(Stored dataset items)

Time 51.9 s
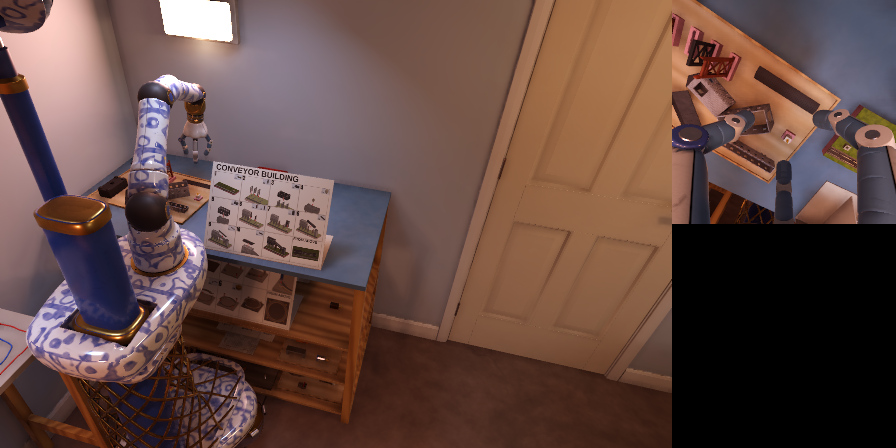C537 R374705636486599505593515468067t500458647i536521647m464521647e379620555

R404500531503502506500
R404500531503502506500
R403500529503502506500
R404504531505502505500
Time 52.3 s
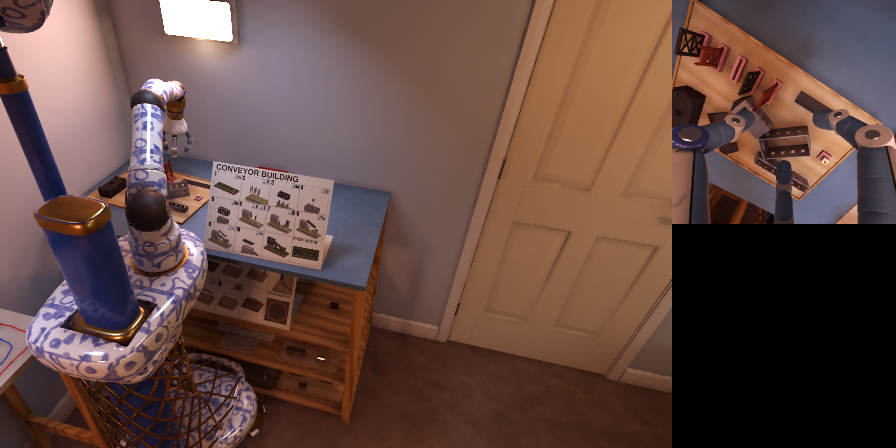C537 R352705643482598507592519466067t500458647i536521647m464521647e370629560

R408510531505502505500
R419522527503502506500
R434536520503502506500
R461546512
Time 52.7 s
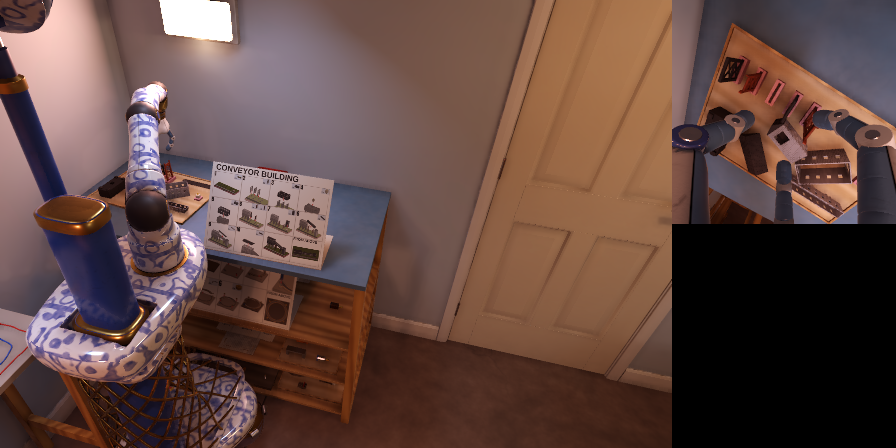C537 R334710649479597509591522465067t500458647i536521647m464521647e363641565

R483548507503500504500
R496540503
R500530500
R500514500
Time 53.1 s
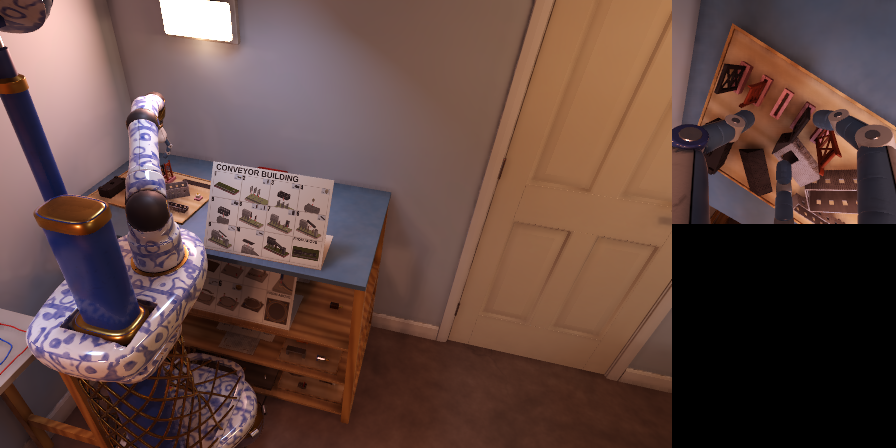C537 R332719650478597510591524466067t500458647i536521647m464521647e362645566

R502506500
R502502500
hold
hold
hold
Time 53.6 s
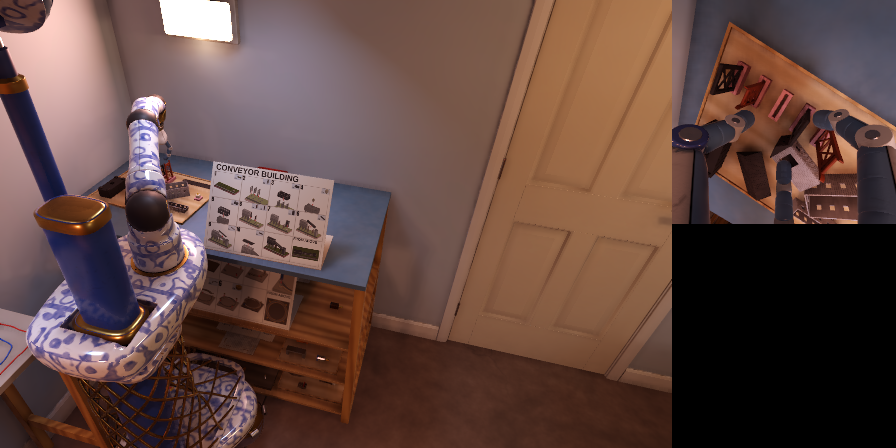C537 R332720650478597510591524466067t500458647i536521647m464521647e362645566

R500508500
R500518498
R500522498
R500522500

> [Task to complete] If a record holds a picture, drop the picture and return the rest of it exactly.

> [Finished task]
Time 51.9 s
C537 R374705636486599505593515468067t500458647i536521647m464521647e379620555

R404500531503502506500
R404500531503502506500
R403500529503502506500
R404504531505502505500
Time 52.3 s
C537 R352705643482598507592519466067t500458647i536521647m464521647e370629560

R408510531505502505500
R419522527503502506500
R434536520503502506500
R461546512
Time 52.7 s
C537 R334710649479597509591522465067t500458647i536521647m464521647e363641565

R483548507503500504500
R496540503
R500530500
R500514500
Time 53.1 s
C537 R332719650478597510591524466067t500458647i536521647m464521647e362645566

R502506500
R502502500
hold
hold
hold
Time 53.6 s
C537 R332720650478597510591524466067t500458647i536521647m464521647e362645566

R500508500
R500518498
R500522498
R500522500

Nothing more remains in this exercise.